The advice is worth following. No sooner said than done, and the basket after kicking off the top of a haystack, drops in the midst of the dumfounded farmers.
Relieved for a second of its weight, the “Rolla” bounds ahead. More ballast flies out, and we are off on another trip to the clouds.
Exposed, as it is, alternately to the burning rays of the sun and the numerous cool currents that we meet on our way, the “Rolla” soon becomes flighty and hard to control. A few minutes later we are not two hundred feet over the meadows.

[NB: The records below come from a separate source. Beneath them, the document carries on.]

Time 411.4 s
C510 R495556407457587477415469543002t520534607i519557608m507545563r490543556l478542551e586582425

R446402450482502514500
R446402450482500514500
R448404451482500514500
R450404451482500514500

Another rise, without apparently any cause for it, and soon we are falling again; this time over the ancient city of Sens, with its beautiful cathedral, around which the quaint old houses are huddled, and held close together by a belt of green boulevards.

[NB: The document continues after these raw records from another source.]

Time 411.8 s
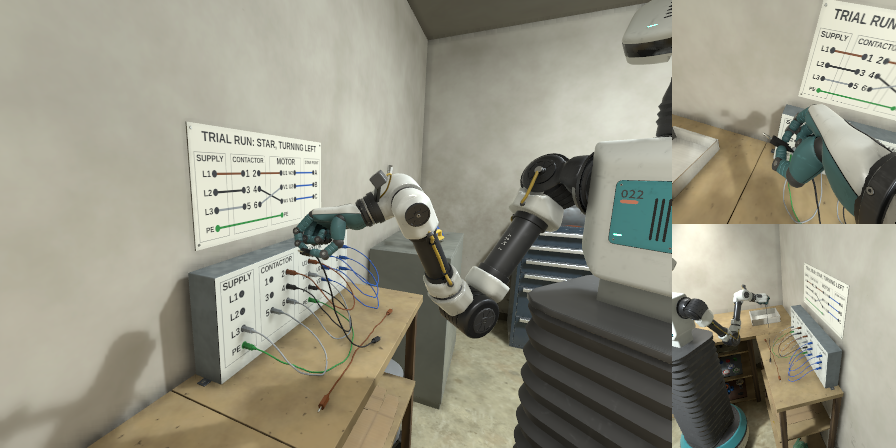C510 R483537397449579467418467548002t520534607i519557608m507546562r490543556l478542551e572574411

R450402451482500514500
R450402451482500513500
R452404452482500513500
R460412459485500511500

As I wonder how we would look impaled on that sharp gothic steeple, a dozen pounds of ballast sends us skyward like a rocket.
“It’s not the distance, it’s the pace that kills.”
L. A. Robertson: The Dead Calypso.
IV.
IT WAS then ten o’clock. We had traveled by actual measurement on the map, one hundred and eighty kilometers. The heat was increasing rapidly and the sensitive bubble over our heads had become more erratic than ever. Down it would drop a few thousand feet, if a cloud happened to darken the sun, and then up three or four thousand, as soon as the cloud had passed on.
This constant “bobbing” up and down at a terrific pace, added to the heat and lack of sleep, was gradually telling on our nerves. Ten hours in a basket, under such circumstances, is about as much as any ordinary man can stand. Without wasting any time in idle discussion, we decided to atterrir—in other words, to land, as soon as the necessary arrangements for this important operation had been completed.